Pasa que para poder tener eso, se necesita inversión. Y en un país donde la escala de costos e ingresos hace que pensar en tener ahorros internos para invertir sea una irrealidad, se depende de plata ajena. Y para ello es clave que usted le pueda dar garantías al que apuesta de que, por un lado va a poder tener márgenes de ganancia que justifiquen la inversión. Y por otro, de que su plata va a estar lo más segura posible.

En eso estábamos cuando nada menos que el presidente del "think tank" que asesora a la principal central sindical del país patea la pelota a la casa del vecino.

En una entrevista con el semanario Búsqueda, Milton Castellanos, usualmente conocido como uno de los dirigentes gremiales más razonables, dijo que "El sueño de todo empresario es que de las puertas para adentro de su empresa manda él solo. Que la empresa es una extensión de su casa. Pero la empresa es un bien social, no es solo un bien privado del patrón. Aunque se le da al patrón la propiedad de los bienes, no es solo eso. Tiene un fin social".

El planteo, así, descarnado, es lo que suelen decir en voz baja muchos gremialistas y políticos de formación marxista. Pero tiene varios problemas.

Primero, que choca directamente con la Constitución. Ese librito que no es otra cosa que las reglas de juego por las que acordamos guiarnos todos los uruguayos, no hace ninguna referencia a que exista algo llamado "bien social". Y según su artículo 32 "Nadie podrá ser privado de su derecho de propiedad sino en los casos de necesidad o utilidad públicas establecidos por una ley y recibiendo siempre una justa y previa compensación".

Ya sabemos que hay mucha gente que no le gusta algunas cosas de la Constitución. Pero si Castellanos o sus colegas quieren cambiarle algo, ella misma explicita los caminos que tienen que recorrer. Pretender cambiar las reglas de juego a su aire no solo es ilegítimo. Habla mal de su noción de moral y buena fe.

El segundo problema es que todos los experimentos históricos que buscaron poner el derecho de propiedad por debajo de otros derechos "sociales" han sido un desastre, y solo han generado miseria y violencia. Hablar de Venezuela ya resulta hasta aburrido, pero puede elegir el caso que más le guste. Hay cientos. Y ni uno que haya salido bien.

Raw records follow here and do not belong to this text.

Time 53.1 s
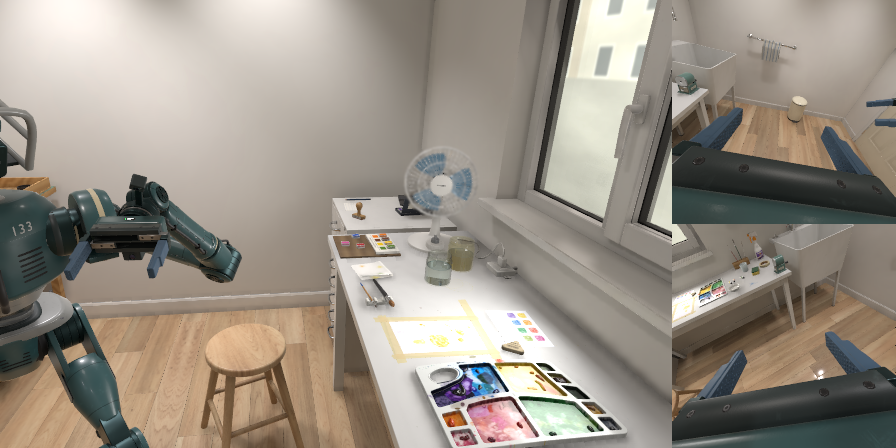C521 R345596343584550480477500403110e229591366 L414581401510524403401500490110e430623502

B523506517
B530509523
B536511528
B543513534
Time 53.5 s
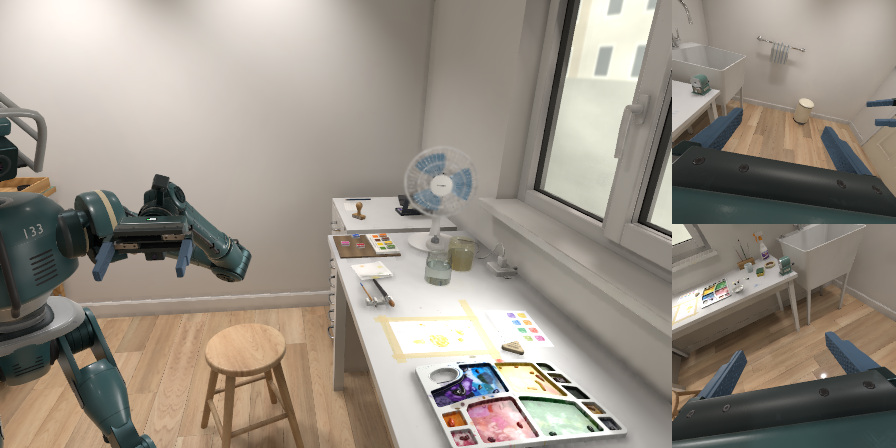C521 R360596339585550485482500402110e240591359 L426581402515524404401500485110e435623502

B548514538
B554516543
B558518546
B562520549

Pero, por último, hay un tema de inteligencia. Estamos en un momento del país donde necesitamos como nunca aumentar la "torta", las inversiones se han reducido al mínimo porque los márgenes de ganancia son un desastre, y porque nadie quiere arriesgar su platita en un país donde hay gente influyente que dicen que al otro día de invertirla, esa plata ya no es suya. Es un "bien social".

Por eso, quienes tienen algún capital lo ponen en instrumentos financieros, o se van a otro país. Por eso, la única inversión en serio que sobrevuela el país (UPM) exige garantías de que la "doctrina castellanos" no se acerque a su planta. Y, por eso, el gobierno, (¡de izquierda!), está dispuesto a darle lo que pide. Si el amable lector obtuviera mañana un dinero, ¿qué haría? ¿Lo pondría a producir en Uruguay? O lo más probable sería que se mandara a mudar y desde la escalera del vuelo a Paraguay le gritara al señor del Cuesta Duarte: "Tuya, Milton". "¡Manejate!".